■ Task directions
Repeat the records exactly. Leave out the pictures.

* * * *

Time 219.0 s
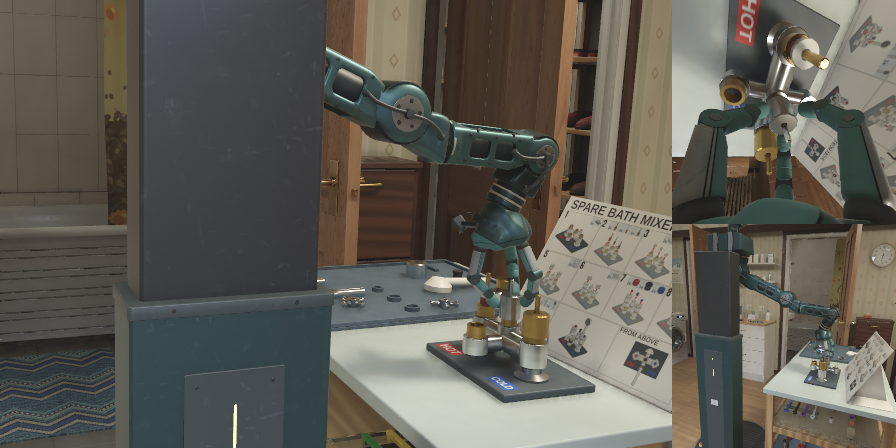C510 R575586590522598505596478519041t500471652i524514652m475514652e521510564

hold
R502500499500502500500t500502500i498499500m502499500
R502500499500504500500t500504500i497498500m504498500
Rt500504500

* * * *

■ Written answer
Time 219.0 s
C510 R575586590522598505596478519041t500471652i524514652m475514652e521510564

hold
R502500499500502500500t500502500i498499500m502499500
R502500499500504500500t500504500i497498500m504498500
Rt500504500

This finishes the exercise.